Active Learning - Research shows that the more we review and interact with information through a variety of means, the better and more permenantly we learn it. For example, writing notes by hand has been shown to be more effective for information retention that simple typing notes (reference). Also, working with information repeatedly with breaks between the reviewing, to the point of being able to distill the information into a simple summary and then teach it over and over again, is one of the best ways to retain it.

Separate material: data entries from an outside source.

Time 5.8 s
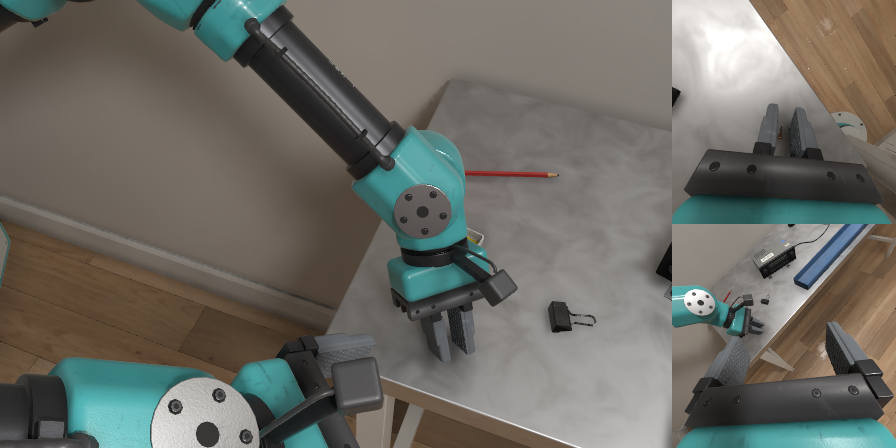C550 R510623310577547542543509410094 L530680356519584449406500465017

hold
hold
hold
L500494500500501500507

My Information Structure Model

There are many sources of information and sometimes, the actual process of extracting information needs to vary depending on the source. For example, how information is extracted from a physical book may differ from the process needed for a kindle book, research paper or YouTube video. This is mostly due to the inherit nature of these mediums (more on this later). However, while the process may differ slightly depending on the source, the model for how this information is organized remains consistent across the board.

I use a modified version of Dr. Harris’ method of Bible study highlighting. What I do is use the basic structure of Headings, I, II, II...A,B,C...1,2,3...a,b,c...i,ii,iii...etc. Let me explain.

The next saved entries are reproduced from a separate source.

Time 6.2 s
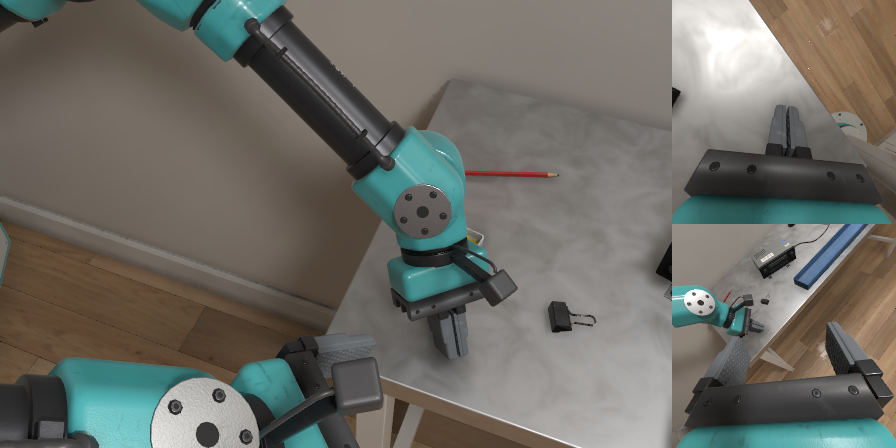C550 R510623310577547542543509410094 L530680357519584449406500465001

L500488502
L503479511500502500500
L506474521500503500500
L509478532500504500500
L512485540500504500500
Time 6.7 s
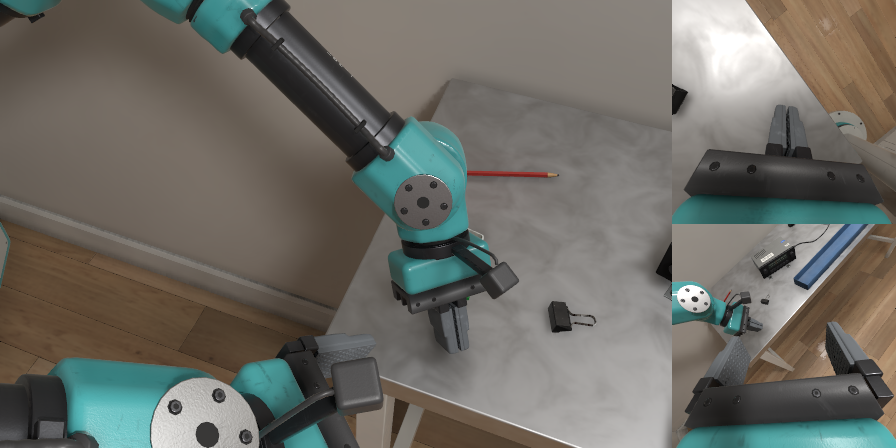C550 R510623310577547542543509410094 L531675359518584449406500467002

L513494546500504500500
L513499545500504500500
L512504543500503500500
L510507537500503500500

The philosophy is to exract the author’s meaning into headings, main points, sub-points and a variety of what I will call, “meta-points” and other specialized indicators that point to, and assist in the processing of this raw information as it makes its way into the final product (a podcast, blog, book summary, research paper, etc). The basic structure is, as follows:

Heading

Main Point (I,II,II...)

Sub-Point-ALPHA (A,B,C...)

Sub-Point-Num (1,2,3...)

Sub-Point-beta (a,b,c...)

Sub-Point-roman (i,ii,iii...)

👉

In more detail, here is an example:

Headings/Titles - simply written or typed. For example, taking notes in an introduction of a research paper, I may simply write or type the word “Introduction.”

Main Point - use capitol Roman numerals for each main point as it relates to the heading. For example, I may write or type the basic idea, next to a Roman numeral like below.

Sub-Point-ALPHA - use capitol alpabetical letters such as A,B,C-Z as it relates to the Main Point. Example below.

Sub-Point-Num - use numbers such as 1,2,3 as it relates to the Sub-Point-ALPHA. Example below.

Sub-Point-beta - use lower case alphabetical letters such as a,b,c as it relates to the Sub-Point-Num. Example below.

Sub-Point-roman - use lower case Roman numerals such as i,ii,iii as it relates to the Sub-Point-beta. Example below.

Introduction

I. Recent archeological discoveries have revolutionaized the field of Biblical studies.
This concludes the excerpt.